Il governo egiziano diffuse comunque le foto del passaporto di Regeni, della sua carta d’identità italiana, di una carta di credito e del suo tesserino dell’Università di Cambridge, tutto materiale che secondo gli agenti era stato trovato in possesso del gruppo di criminali. La ricostruzione, però, non resse che pochi giorni. Venne fuori che al momento della scomparsa di Regeni il capo della banda criminale si trovava a più di 100 chilometri dal luogo del sequestro. E c’erano altre cose che non tornavano: per esempio le autorità egiziane non seppero spiegare il motivo per cui dei criminali comuni avrebbero dovuto torturare Regeni per una settimana intera prima di ucciderlo.

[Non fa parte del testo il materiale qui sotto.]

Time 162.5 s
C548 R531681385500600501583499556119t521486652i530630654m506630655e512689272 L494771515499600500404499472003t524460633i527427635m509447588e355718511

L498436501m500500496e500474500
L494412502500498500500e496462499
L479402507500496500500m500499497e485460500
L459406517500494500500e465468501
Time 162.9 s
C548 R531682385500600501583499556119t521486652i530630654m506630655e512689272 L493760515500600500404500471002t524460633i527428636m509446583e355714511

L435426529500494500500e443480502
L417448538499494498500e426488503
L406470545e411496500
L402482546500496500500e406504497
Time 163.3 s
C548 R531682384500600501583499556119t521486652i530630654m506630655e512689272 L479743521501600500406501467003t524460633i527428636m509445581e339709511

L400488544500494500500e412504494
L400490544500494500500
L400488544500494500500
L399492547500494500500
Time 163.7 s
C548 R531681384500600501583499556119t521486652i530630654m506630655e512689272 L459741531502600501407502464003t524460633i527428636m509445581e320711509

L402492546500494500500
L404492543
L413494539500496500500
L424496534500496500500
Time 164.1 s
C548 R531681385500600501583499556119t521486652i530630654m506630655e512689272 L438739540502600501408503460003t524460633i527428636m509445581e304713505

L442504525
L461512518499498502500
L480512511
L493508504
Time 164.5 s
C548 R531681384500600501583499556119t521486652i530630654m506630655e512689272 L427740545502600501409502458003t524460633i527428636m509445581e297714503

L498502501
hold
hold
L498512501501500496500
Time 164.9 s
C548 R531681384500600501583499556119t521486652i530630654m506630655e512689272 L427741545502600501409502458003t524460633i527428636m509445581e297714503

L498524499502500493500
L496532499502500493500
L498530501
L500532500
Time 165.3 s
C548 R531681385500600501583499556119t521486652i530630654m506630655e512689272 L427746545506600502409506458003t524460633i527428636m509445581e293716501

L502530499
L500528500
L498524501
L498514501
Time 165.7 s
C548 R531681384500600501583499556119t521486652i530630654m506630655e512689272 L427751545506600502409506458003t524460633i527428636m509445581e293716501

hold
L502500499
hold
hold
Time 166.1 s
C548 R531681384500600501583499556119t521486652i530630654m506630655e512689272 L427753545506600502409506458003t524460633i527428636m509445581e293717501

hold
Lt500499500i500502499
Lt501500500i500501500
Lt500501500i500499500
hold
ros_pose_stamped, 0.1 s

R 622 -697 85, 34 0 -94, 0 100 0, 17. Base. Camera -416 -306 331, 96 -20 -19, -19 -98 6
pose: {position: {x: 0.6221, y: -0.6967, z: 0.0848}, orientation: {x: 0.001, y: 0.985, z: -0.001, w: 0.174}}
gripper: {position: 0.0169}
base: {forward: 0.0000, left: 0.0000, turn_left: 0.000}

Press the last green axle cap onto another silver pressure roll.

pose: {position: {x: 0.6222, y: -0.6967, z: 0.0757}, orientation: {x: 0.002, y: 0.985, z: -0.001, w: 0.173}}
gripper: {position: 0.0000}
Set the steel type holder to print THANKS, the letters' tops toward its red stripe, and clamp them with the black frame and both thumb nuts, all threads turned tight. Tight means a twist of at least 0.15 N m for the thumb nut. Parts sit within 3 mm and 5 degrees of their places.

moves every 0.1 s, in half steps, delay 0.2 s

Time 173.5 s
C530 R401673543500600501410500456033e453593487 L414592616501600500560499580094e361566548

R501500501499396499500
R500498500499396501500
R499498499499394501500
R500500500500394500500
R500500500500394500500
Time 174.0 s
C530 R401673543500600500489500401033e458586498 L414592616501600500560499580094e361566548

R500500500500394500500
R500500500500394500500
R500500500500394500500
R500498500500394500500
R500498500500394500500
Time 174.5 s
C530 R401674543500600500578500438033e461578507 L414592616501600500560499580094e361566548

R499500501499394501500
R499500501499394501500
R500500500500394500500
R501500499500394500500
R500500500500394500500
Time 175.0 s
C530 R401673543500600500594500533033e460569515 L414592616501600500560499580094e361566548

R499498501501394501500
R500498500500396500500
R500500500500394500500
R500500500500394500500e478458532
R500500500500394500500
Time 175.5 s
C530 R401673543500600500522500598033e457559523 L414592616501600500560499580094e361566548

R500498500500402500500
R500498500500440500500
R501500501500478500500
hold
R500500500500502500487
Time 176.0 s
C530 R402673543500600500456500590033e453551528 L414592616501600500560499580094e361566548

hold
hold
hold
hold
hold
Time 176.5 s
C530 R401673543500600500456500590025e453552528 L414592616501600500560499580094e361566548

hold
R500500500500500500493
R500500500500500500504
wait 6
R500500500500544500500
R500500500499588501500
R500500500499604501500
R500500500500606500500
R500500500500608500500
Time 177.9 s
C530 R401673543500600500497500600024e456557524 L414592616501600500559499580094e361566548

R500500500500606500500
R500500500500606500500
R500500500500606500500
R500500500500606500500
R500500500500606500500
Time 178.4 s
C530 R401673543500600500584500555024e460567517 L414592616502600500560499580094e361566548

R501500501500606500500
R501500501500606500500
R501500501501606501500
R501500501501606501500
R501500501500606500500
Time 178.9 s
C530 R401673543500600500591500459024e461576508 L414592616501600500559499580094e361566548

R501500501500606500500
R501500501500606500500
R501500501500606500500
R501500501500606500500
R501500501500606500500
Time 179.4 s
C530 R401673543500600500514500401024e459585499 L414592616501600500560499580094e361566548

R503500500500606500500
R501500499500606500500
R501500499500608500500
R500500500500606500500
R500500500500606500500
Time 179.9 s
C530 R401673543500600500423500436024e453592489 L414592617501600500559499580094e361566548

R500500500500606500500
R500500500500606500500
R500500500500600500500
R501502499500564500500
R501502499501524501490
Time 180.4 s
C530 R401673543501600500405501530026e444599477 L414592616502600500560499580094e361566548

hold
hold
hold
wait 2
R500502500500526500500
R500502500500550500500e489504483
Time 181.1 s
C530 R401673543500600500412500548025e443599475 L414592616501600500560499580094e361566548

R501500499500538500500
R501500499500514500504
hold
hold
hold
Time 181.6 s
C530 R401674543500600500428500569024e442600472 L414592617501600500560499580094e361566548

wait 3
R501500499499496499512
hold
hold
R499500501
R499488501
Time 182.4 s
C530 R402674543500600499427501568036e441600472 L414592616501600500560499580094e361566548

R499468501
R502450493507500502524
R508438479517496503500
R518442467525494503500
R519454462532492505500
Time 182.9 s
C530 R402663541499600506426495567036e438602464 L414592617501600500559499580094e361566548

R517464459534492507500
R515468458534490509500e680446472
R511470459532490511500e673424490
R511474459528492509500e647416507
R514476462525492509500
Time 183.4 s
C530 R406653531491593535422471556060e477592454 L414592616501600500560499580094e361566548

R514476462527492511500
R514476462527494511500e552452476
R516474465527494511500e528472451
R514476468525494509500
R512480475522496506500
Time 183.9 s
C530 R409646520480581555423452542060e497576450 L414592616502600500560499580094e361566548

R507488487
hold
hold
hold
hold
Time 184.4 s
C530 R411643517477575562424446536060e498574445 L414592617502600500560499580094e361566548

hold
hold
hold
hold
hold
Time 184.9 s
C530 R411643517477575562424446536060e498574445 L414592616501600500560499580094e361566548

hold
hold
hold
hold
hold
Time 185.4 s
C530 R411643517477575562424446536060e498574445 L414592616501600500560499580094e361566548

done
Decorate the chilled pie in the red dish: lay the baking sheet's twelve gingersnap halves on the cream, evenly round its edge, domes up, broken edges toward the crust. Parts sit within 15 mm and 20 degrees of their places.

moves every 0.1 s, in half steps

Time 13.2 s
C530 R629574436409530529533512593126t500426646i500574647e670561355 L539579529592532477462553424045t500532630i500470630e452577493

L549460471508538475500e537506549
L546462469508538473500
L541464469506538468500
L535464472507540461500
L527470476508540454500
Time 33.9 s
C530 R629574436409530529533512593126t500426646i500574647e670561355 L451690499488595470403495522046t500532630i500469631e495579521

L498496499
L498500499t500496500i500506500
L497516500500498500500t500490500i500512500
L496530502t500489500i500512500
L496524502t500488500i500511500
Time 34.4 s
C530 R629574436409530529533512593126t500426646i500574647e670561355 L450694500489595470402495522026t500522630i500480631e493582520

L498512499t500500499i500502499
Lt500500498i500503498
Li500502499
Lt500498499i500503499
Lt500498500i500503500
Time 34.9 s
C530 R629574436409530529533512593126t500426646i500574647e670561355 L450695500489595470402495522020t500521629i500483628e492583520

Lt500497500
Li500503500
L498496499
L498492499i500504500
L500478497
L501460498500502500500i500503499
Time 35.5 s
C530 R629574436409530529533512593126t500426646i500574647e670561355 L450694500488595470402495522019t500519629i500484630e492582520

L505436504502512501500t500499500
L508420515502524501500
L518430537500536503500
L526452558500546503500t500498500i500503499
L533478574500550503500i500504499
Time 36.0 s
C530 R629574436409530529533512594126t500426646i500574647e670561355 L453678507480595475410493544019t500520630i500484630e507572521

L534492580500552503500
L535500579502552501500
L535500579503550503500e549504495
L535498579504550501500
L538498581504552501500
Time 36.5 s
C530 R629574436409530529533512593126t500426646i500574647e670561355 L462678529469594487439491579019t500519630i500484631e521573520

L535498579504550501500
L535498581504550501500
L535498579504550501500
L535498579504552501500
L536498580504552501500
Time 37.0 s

L’attività degli investigatori italiani portò comunque qualche risultato, scrivono Carlo Bonini e Giulio Foschini su Repubblica.


Oggi sappiamo che Giulio fu oggetto di una stringente attività di spionaggio ingrassata dalla paranoia degli apparati del regime egiziano alla vigilia del quinto anniversario della rivoluzione di piazza Tahrir. Che quella attività fu alimentata dal tradimento di chi Giulio si fidava, l’allora leader del sindacato degli ambulanti, Mohammed Abdallah (uomo dal passato miserabile e dal presente disperato, in cerca di denaro facile per sostenere l’operazione di cancro di sua moglie), pronto a venderlo nella sua veste di informatore di polizia e Servizi. Che a consegnare a Giulio la patente di “spia”, quale non era, per conto dei Servizi britannici, fu la “”colpa” del suo lavoro di ricerca condotto per l’università di Cambridge. Che della “pratica Regeni” si occupò la National security agency, il servizio segreto civile che aveva e ha come suo referente politico il ministro dell’Interno Abdel Ghaffar, l’altra figura chiave del regime con il presidente Al Sisi e contraltare di quest’ultimo. Che il regime egiziano per due anni ha depistato le indagini, arrivando a concepire e consumare la macabra messa in scena della morte di cinque innocenti da offrire all’Italia come responsabili della morte di Giulio.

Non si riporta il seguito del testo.